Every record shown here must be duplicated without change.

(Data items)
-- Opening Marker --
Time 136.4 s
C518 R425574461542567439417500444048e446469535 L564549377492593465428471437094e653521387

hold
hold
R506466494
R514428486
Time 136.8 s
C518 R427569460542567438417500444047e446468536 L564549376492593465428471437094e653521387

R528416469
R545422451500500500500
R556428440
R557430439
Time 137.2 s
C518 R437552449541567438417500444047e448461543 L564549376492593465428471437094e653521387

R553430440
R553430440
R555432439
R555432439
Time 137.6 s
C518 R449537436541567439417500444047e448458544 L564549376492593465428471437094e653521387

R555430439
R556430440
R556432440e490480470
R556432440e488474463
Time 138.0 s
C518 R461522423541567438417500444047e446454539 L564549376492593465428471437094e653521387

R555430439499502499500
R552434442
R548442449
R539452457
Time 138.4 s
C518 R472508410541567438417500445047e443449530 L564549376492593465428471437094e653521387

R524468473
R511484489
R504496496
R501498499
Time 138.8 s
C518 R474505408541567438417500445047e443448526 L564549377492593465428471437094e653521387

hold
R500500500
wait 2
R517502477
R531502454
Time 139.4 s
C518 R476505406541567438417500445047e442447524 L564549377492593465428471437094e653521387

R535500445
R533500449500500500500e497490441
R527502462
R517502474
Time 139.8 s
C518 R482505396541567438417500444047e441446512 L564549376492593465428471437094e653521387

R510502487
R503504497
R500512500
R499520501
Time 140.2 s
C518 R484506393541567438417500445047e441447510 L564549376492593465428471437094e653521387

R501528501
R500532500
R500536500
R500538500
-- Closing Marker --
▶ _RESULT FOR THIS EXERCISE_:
Time 136.4 s
C518 R425574461542567439417500444048e446469535 L564549377492593465428471437094e653521387

hold
hold
R506466494
R514428486
Time 136.8 s
C518 R427569460542567438417500444047e446468536 L564549376492593465428471437094e653521387

R528416469
R545422451500500500500
R556428440
R557430439
Time 137.2 s
C518 R437552449541567438417500444047e448461543 L564549376492593465428471437094e653521387

R553430440
R553430440
R555432439
R555432439
Time 137.6 s
C518 R449537436541567439417500444047e448458544 L564549376492593465428471437094e653521387

R555430439
R556430440
R556432440e490480470
R556432440e488474463
Time 138.0 s
C518 R461522423541567438417500444047e446454539 L564549376492593465428471437094e653521387

R555430439499502499500
R552434442
R548442449
R539452457
Time 138.4 s
C518 R472508410541567438417500445047e443449530 L564549376492593465428471437094e653521387

R524468473
R511484489
R504496496
R501498499
Time 138.8 s
C518 R474505408541567438417500445047e443448526 L564549377492593465428471437094e653521387

hold
R500500500
wait 2
R517502477
R531502454
Time 139.4 s
C518 R476505406541567438417500445047e442447524 L564549377492593465428471437094e653521387

R535500445
R533500449500500500500e497490441
R527502462
R517502474
Time 139.8 s
C518 R482505396541567438417500444047e441446512 L564549376492593465428471437094e653521387

R510502487
R503504497
R500512500
R499520501
Time 140.2 s
C518 R484506393541567438417500445047e441447510 L564549376492593465428471437094e653521387

R501528501
R500532500
R500536500
R500538500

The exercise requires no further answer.